This idea is not without its confusion, for me anyway. Generally when you think about a 2×2 matrix of complex values, you are thinking about that matrix as a linear map $\mathbb{C}^2\to\mathbb{C}^2$, which is not what we are doing above. Instead, I guess we are saying that the “monoid” (group without inverses) of 2×2 matrices, $M_2(\mathbb{C})$, acts (in the technical sense) on $\mathbb{C}$ as linear fractional transformations. My guess is that there are even better ways to say what is going on.

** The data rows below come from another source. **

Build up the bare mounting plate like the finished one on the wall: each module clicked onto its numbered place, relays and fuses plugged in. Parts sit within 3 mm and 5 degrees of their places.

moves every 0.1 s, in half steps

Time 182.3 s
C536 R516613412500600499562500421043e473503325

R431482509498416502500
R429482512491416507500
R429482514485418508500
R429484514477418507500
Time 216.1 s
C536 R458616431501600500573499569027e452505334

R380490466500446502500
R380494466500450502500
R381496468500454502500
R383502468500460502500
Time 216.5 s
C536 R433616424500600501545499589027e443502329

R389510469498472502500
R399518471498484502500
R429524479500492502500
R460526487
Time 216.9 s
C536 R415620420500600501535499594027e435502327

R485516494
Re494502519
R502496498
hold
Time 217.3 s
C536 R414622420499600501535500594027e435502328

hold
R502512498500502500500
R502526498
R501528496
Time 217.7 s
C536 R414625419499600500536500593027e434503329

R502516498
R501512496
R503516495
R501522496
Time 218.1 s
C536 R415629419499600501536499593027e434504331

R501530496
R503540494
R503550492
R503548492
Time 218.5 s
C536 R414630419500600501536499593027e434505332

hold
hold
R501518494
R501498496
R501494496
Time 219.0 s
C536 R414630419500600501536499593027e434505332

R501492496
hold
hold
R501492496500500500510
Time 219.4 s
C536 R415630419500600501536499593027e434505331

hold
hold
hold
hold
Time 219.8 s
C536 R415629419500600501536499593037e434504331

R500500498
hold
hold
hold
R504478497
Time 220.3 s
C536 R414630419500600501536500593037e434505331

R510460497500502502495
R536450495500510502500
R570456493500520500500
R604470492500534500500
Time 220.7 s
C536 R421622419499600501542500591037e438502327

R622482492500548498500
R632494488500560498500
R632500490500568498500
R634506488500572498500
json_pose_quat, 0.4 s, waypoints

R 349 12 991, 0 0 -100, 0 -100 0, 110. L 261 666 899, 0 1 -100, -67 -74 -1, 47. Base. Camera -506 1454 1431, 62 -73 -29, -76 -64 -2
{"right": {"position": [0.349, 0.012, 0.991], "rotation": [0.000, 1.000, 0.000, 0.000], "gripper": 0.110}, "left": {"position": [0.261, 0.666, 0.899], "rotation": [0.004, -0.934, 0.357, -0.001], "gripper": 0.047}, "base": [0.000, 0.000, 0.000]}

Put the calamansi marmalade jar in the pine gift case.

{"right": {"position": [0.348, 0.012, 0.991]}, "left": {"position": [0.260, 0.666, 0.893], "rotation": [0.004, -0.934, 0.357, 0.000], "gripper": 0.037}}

I think it is also important to keep in mind that two different matrices may correspond to the same LFT. For example, $\left(\begin{smallmatrix}1&2\\ 0&2\end{smallmatrix}\right)$ represents the same LFT as $\left(\begin{smallmatrix} 1/2 & 1\\ 0 & 1\end{smallmatrix}\right)$. More generally, if $\lambda$ is any complex value (nonzero), then $\left(\begin{smallmatrix}a&b\\c&d\end{smallmatrix}\right)$ represents the same LFT as $\left(\begin{smallmatrix}\lambda a&\lambda b\\ \lambda c & \lambda d\end{smallmatrix}\right)$. I guess one can think of $M_2(\mathbb{C})$ as a $\mathbb{C}$-vector space (isomorphic to $\mathbb{C}^4$), and then think of its projective space (the quotient where two “vectors” (matrices here) are the same when they differ by a scalar (complex) multiple), which I’ll denote $P(M_2(\mathbb{C}))$. Then I think I’m saying that the action of $M_2(\mathbb{C})$ on $\mathbb{C}$ actually is an action of the quotient, $P(M_2(\mathbb{C}))$. I’m not sure if this is a useful viewpoint (or, indeed, correct).

Yesterday, when I was talking about how to picture what an LFT does to $\mathbb{C}$, I wrote down a factorization of the LFT as a composite. Our new notation gives us another way to write that factorization (recall $\alpha=-(ad-bc)/c^2$, and that we had assumed $c\neq 0$):

$\begin{pmatrix}a&b\\c&d\end{pmatrix}=\begin{pmatrix}\alpha & a/c\\ 0&1\end{pmatrix}\begin{pmatrix}0&1\\ 1&0\end{pmatrix}\begin{pmatrix}1&d/c\\ 0&1\end{pmatrix}$.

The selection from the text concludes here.